Briefkastengeschichten

Ich bin ja immer mit der Kamera unterwegs und gelegentlich fotografiere ich auch unscheinbare Dinge. In diesem Fall stand ich vor einem Gartenzaun an einer Hauptstraße in Neumarkt Opf und knipste mit meiner PEN-F den obenstehenden Briefkasten, als es am dazugehörigen Haus an einem Fenster klopfte. Eine ältere Dame winkte mir zu, ich winkte zurück und wartete, bis sich die Dame, auf ihren Stock gestützt, den tadellos geputzten Weg von der Haustür zum Gartentor bewegt hatte.

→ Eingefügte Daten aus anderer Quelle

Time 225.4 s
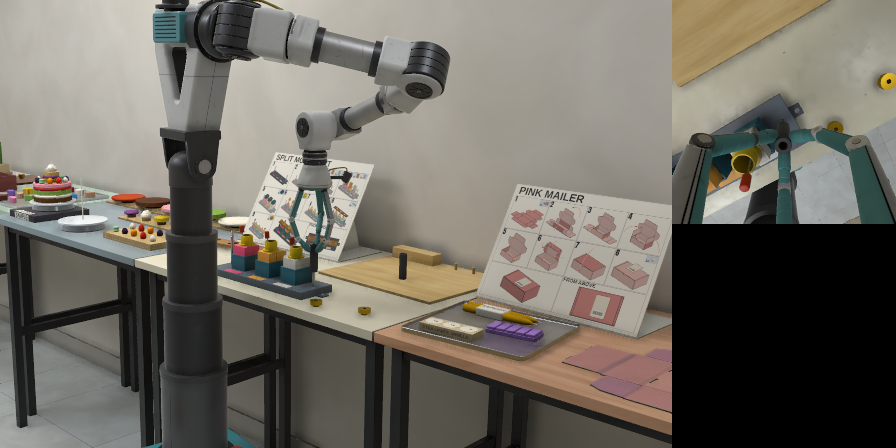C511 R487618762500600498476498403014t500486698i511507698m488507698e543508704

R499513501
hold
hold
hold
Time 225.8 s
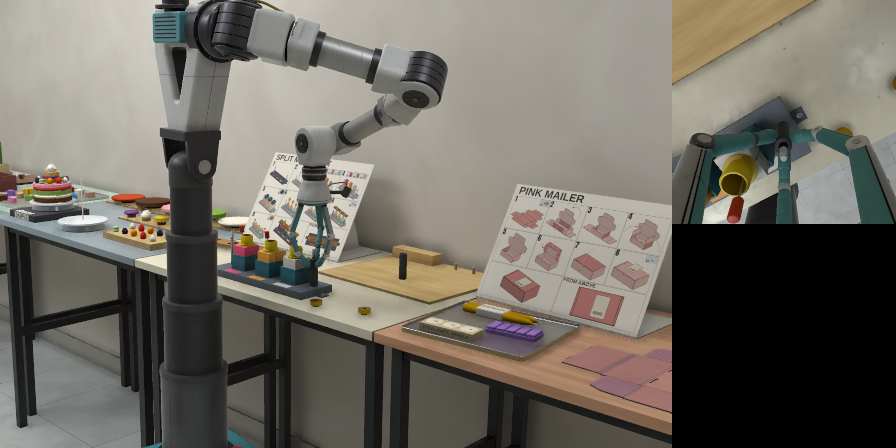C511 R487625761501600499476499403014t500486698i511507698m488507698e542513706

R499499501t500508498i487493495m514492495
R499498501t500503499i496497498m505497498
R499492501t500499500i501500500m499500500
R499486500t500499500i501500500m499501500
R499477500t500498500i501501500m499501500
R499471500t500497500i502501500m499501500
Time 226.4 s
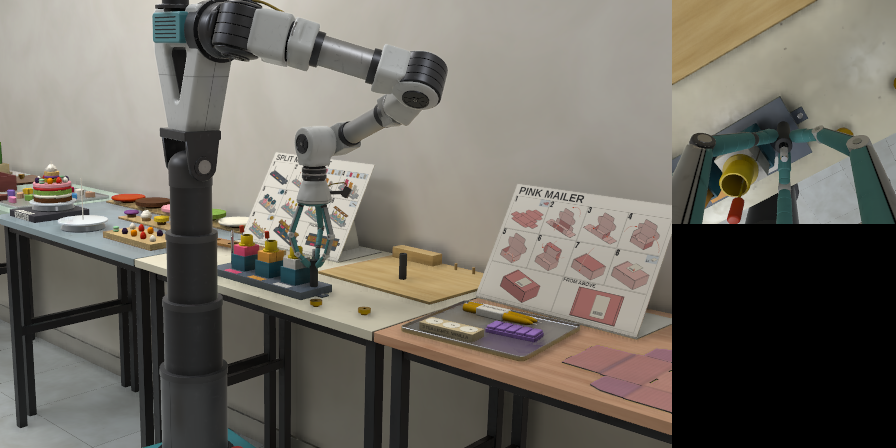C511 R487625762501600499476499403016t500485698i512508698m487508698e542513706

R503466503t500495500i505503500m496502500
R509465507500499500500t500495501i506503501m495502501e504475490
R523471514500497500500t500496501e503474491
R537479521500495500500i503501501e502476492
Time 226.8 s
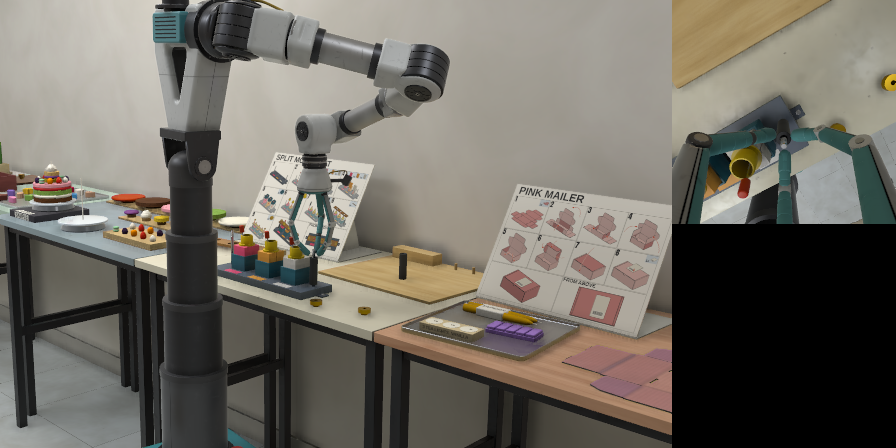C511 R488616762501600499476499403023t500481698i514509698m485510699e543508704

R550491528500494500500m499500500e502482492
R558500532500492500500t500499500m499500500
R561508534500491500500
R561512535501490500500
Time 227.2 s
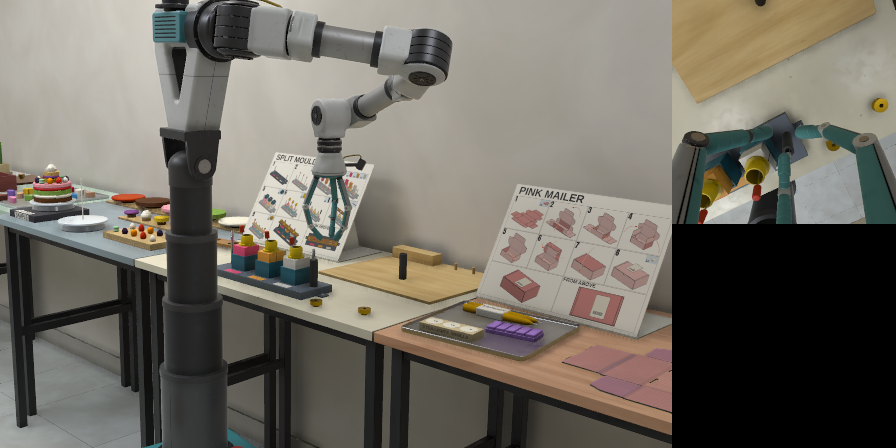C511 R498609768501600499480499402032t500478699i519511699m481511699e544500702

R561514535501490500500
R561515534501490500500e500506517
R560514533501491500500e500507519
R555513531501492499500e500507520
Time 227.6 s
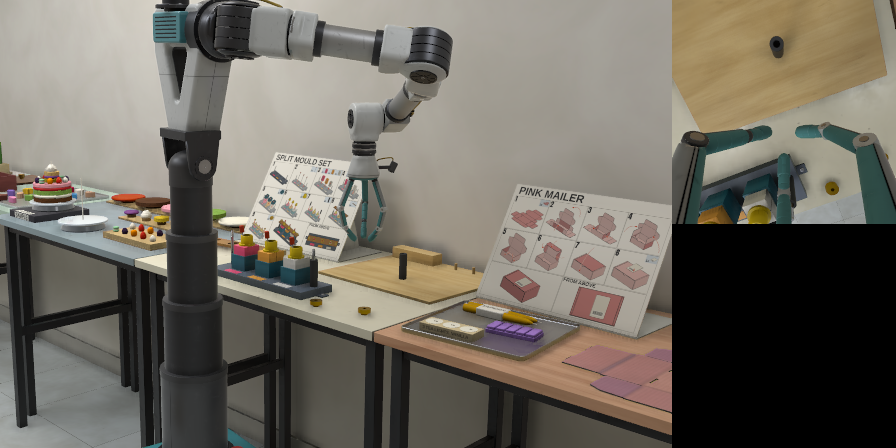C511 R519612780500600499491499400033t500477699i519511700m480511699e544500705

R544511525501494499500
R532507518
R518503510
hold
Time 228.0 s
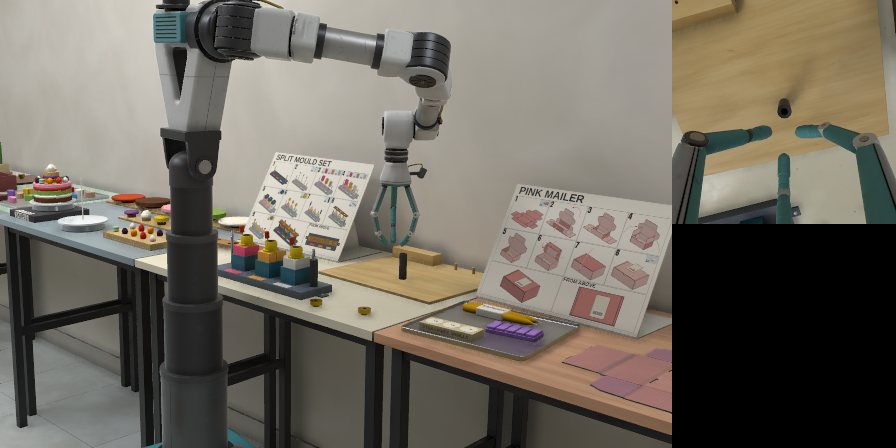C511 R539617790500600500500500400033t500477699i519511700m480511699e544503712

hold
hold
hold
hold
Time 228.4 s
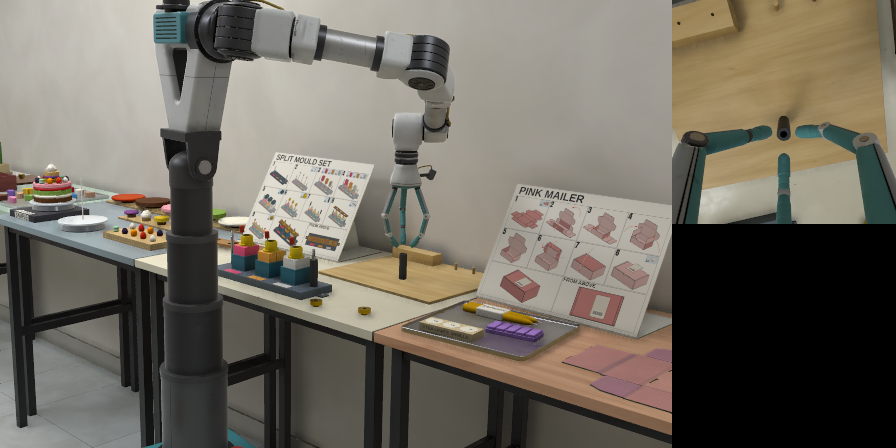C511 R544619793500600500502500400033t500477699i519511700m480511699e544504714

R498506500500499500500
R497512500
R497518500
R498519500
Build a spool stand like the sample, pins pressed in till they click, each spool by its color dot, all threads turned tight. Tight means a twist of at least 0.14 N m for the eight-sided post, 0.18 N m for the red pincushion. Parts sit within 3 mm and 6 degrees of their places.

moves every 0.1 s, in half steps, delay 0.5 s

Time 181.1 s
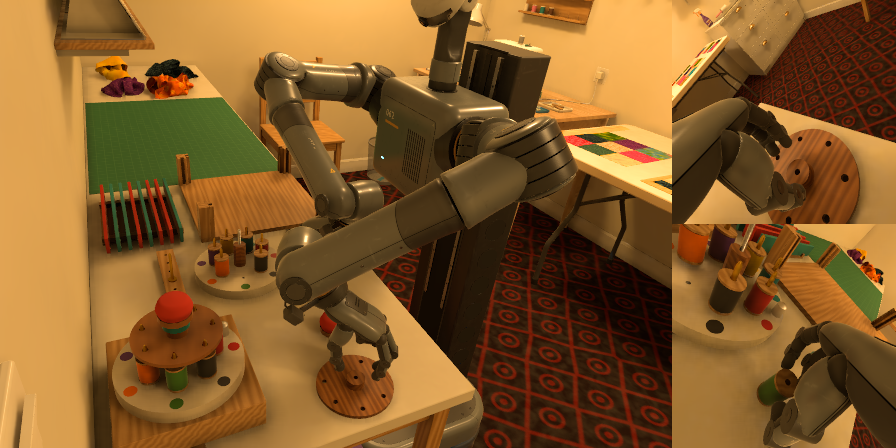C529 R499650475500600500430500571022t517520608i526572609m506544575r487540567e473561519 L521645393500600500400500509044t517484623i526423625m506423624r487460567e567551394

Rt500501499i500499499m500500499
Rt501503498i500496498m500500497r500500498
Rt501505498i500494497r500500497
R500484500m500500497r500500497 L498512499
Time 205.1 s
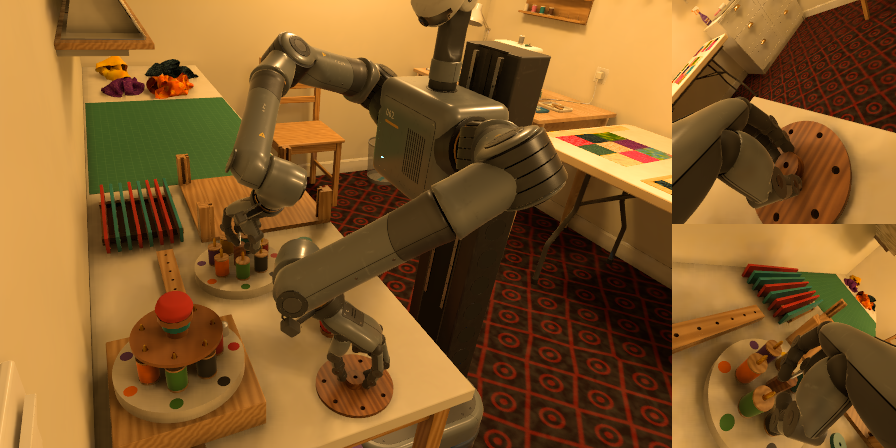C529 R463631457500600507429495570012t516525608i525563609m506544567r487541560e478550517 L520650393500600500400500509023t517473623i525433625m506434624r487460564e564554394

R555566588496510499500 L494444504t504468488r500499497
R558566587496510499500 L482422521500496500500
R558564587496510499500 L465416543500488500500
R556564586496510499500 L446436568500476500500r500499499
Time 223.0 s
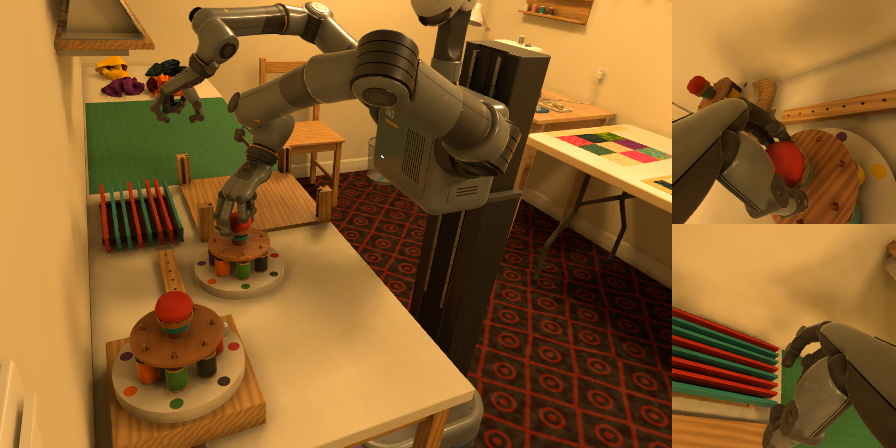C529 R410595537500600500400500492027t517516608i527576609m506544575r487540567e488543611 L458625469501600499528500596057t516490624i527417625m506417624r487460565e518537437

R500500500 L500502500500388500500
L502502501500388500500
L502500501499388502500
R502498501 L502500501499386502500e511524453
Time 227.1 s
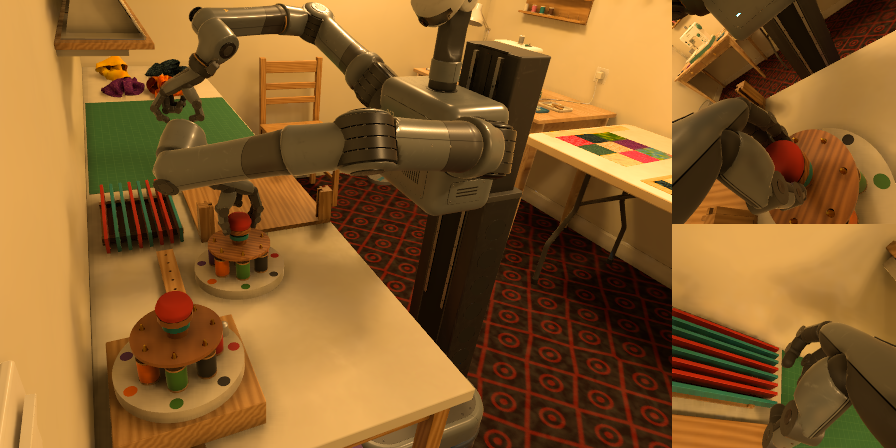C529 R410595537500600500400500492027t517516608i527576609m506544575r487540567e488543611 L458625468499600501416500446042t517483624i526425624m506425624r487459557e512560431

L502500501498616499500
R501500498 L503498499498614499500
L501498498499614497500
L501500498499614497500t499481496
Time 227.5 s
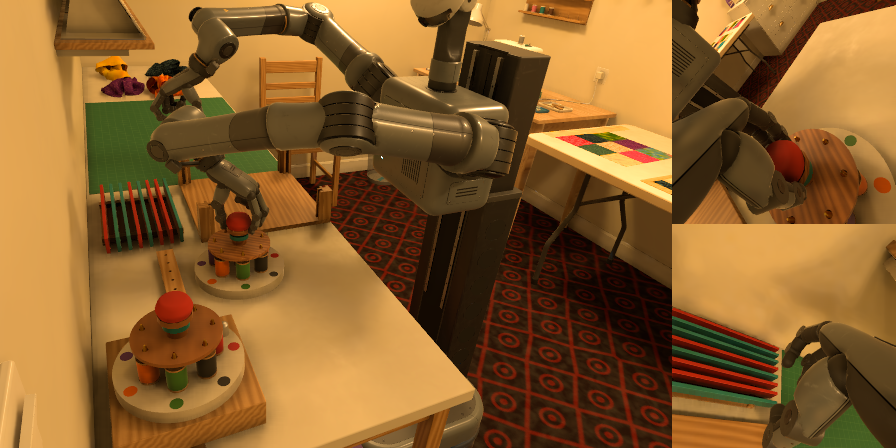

Was ich da mache? Ihren Briefkasten fotografieren. Warum das den? Den fände ich so nett.

Woraufhin sie mir erklärt hat, dass den erst vor kurzem ihr Neffe eingebaut habe, weil den früheren Briefkasten schon zweimal junge Leute aus dem Pfeiler gerissen hätten. Nachts, wenn sie aus der Disko nach Hause gingen. Und ihren Gartenzwerg hätten sie auch geklaut. Und eine Haube des Pfeilers – weg.

Das Ganze nicht etwa in einer menschenleeren Gasse, sondern direkt an der Hauptstraße.

Die jungen Leute sollten gefälligst was arbeiten, dann kämen sie nicht auf solche Ideen. Aber die bekämen ja alles reingeschoben…

Eine kleine, unbedeutende Geschichte. Passiert jeden Tag. Warum erzähle ich das überhaupt? Weil natürlich der erste Impuls, wenn man gefragt wird, was man da macht ist, zu vermuten, man habe etwas Unrechtes getan. Hat man aber nicht. Es gibt kein „Recht am Bild der eigenen Sache“. Also locker durch die Hose atmen und mit den Leuten reden – oder, besser, die Leute erzählen lassen. Und wenn man irgendetwas fotografiert hat, was wem peinlich ist – dann halt ohne viel Gezacker löschen.

Das nächste Bild war mal die Taxi-Zentrale in Neumarkt. Es gab Zeiten, zu denen man solch eine Benz-Karossiere an die Wand gehängt hat. Heute wären die Teile vermutlich auf einer Classic-Car-Messe. Die Werkstatthalle ist irgendwann vom ortsansässigen Gold-Mogul für seinen eigenen Fuhrpark übernommen worden. Deshalb kann man die Halle auch nicht von vorne fotografieren – denn da ist überall großflächig die Werbung drauf. Aber immerhin hängt der Benz noch. Und sogar die alte Taxen-Tanke haben sie gerettet.

Noch ist das alles da. Wer weiß, wie lange noch.

One Reply to “Briefkastengeschichten”

  1. Hatte ich auch schon vor einigen Jahren. Gehe friedlich durch eine Gartensiedlung und fotografiere Blumen mit dem 50mm Macro.
    Weit und breit niemand zu sehen. Plötzlich kommt die Polizei, verlangt einen Ausweis und will die Fotos sehen. Dann noch die Frage, warum ich in einem anderen Bezirk fotografiere als in dem, wo ich wohne. Klar, wer in einem fremden Bezirk in einer Siedlung fotografiert, bereitet Einbrüche vor. Gut, dass es achtsame Bewohner gibt die sowas melden.